As time goes by in this world, strings whose length is in the range from 5 to 10 are born one at a time.
A string has a lifespan. After a string is born, it dies when it lives as long as its lifespan.
Let’s say that a string is born at Time 40 and its lifespan is 10. Then, it dies at Time 50.
Death Time is the time when the string dies.
When a string is born, it finds strings with the same “substring of at least 3 letters” as it and befriends them.
At this moment, the strings that will become friends with it should be alive and not dead.
In here, the string’s “substring” means a consecutive part within a string.
If there is a string named “embargo”, “bar” and “argo” are its substrings.
“ema” or “brgo” is NOT a substring because it is NOT a consecutive part.
“embargo” and “barber” become friends as the substring “bar” is in both of them.
The generated string and its friends and the friends’ friends all become friends.
The generated string changes the death time of the befriended string to make it the same as its own so that they die together.
The death time of string can constantly change as friends are added until its death.
When strings have features as above, you are required to write a program
that calculates the number of living strings with a certain length in the magical world.
Implement each required function by referring to the following API description.
※ The function signature below is based on C/C++. As for other languages, refer to the provided Main and User Code.
The following is the description of API to be written in the User Code.
void init(int N)
This function is called in the beginning of each test case.
This function gives the maximum length of a string generated in the test case.
Parameters
N : The maximum length of string that is generated within the test case (5 ≤ N ≤ 10)
int generateString(int mTimestamp, int mLifespan, int mLen, char mStr[])
This function generates a string at mTimestamp.
This function makes all strings that are to die at the death time die.
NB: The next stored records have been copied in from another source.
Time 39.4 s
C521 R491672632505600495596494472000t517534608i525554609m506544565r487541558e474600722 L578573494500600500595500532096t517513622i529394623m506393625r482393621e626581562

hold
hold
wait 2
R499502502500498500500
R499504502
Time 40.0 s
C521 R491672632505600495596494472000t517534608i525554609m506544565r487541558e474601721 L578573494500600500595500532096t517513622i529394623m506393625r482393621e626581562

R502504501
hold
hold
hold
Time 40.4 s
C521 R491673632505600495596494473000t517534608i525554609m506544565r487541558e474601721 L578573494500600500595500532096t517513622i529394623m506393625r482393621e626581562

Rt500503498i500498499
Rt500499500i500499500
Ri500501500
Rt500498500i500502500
Then, it generates a string.
A string is given as mStr array. Its length and lifespan are given as mLen and mLifespan, respectively.
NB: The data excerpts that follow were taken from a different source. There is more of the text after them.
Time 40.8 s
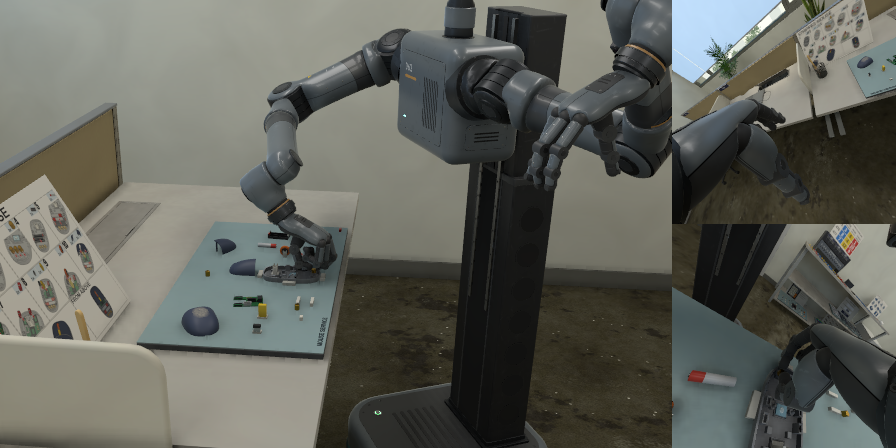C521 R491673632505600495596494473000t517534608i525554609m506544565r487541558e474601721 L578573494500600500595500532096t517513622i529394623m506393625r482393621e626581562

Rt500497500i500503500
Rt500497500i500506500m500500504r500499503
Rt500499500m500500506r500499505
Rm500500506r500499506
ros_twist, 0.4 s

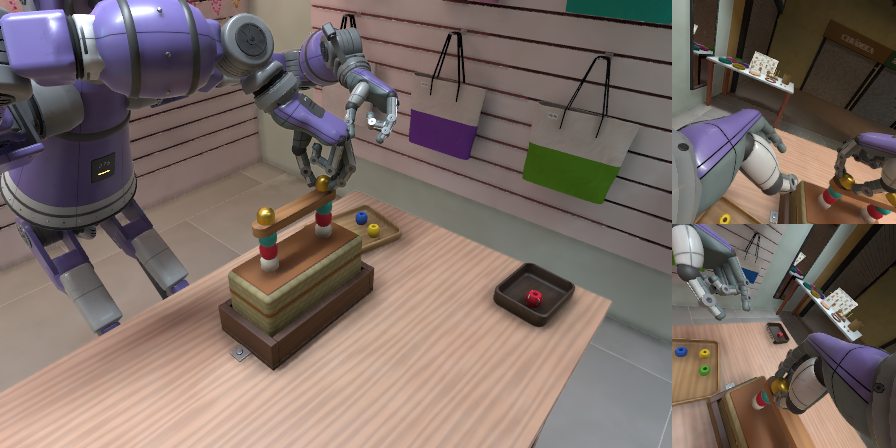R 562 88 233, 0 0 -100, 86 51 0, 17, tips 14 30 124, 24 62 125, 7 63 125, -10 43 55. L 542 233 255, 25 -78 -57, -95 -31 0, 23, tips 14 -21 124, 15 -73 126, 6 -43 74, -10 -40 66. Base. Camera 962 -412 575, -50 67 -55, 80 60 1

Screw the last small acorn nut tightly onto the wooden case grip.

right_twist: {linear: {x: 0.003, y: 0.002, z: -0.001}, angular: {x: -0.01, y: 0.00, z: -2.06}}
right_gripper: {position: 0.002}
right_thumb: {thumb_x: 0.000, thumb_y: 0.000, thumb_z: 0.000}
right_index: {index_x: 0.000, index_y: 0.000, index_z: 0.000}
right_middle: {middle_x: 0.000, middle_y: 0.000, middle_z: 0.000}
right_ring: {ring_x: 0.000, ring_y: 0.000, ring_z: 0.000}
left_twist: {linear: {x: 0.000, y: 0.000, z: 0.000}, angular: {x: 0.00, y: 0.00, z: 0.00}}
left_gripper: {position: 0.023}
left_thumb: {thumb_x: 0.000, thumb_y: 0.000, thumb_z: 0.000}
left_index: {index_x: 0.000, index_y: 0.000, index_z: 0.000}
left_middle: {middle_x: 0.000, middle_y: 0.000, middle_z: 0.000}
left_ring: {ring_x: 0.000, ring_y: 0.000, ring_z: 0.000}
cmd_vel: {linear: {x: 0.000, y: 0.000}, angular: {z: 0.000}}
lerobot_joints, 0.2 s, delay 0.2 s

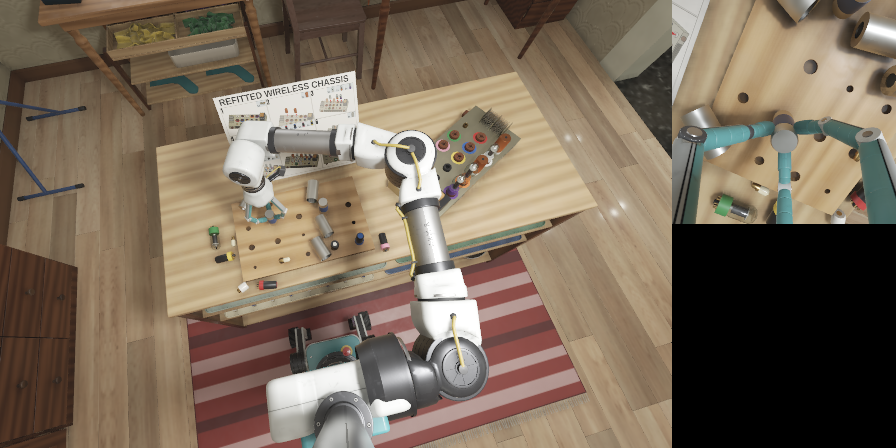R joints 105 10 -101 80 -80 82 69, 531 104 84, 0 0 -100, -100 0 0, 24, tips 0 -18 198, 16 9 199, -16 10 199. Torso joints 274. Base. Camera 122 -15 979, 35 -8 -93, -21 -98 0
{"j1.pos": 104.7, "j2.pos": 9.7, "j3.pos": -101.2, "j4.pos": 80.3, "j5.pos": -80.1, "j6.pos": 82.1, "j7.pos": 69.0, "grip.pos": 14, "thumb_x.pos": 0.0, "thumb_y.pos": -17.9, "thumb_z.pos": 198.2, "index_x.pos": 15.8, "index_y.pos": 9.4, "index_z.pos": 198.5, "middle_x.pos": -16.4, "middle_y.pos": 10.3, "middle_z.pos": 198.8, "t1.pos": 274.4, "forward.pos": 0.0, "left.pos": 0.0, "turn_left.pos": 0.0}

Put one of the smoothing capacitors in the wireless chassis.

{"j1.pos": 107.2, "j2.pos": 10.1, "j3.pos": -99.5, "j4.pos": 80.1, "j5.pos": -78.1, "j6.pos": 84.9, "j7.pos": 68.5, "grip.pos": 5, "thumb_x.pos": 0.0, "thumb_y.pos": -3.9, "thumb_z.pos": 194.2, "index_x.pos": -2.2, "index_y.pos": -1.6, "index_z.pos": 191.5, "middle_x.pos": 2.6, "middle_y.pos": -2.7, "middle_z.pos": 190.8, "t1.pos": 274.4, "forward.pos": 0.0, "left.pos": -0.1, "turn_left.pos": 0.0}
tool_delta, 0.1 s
A string consists of only lowercase letters and ends with ‘\0’.
A string that is identical to the previously given one can be given but the two are deemed different.
After the creation of a string, this function returns the number of living strings that are of the same length with the generated string.
The generated string finds friends following the rules.
Then, it also befriends the friends of the friends that are found.
In addition, it changes the death times of the befriended strings
so that they become the same as its own.
Please note that the death time can be later or earlier than the death time before the change.
Parameters
mTimestamp: The time a function is called (1 ≤ mTimestamp ≤ 100,000)
mLifespan: The lifespan of string (1 ≤ mLifespan ≤ 20)
mLen: The length of generated string (5 ≤ mLen ≤ N)
mStr: The generated string
Return
The number of living strings whose length is mLen
int checkString(int mTimestamp, int mLen)
This function returns the number of living strings whose length is mLen at mTimestamp.
This function calculates the number of living strings after the strings destined to die at death time die.
Parameters
mTimestamp: The time of function call (1 ≤ mTimestamp ≤ 100,000)
mLen: The length of strings to be checked (5 ≤ mLen ≤ N)
Return
The number of living strings whose length is mLen
[Example]
Below shows test case 1 from the beginning in order.
Order
Function
Return
Figure
1
init(7)
2
checkString(1, 5)
0
3
generateString(2, 4, 6, "member")
1
[Fig. 1] (a)
4
generateString(4, 5, 6, "barber")
2
[Fig. 1] (b)
5
generateString(6, 5, 6, "memory")
3
[Fig. 1] (c)
6
generateString(8, 10, 7, "carguer")
1
[Fig. 2] (a)
7
generateString(10, 5, 7, "embargo")
2
[Fig. 2] (b)
8
checkString(14, 6)
3
9
generateString(15, 2, 6, "langue")
1
10
checkString(16, 7)
0
Order 1 informs that the string generated in this test case has 7 letters at most.
Order 2 requests the number of living strings whose length is 5.
As there are NO strings formed, return 0.
[Fig. 1]
In Order 3, String “member” is generated. The death time of the string is 6. – Refer to (a) of Fig. 1
Return 1, the number of living strings whose length is 6.
In Order 4, String “barber” is generated. The death time of the string is 9.
“ber”, a substring, is both in the generated string and “member”. Thus, the two become friends.
The death time of “member” that became friends with “barber” is changed and becomes the same as that of “barber”. – Refer to (b) of Fig. 1
Return 2, the number of living strings whose length is 6.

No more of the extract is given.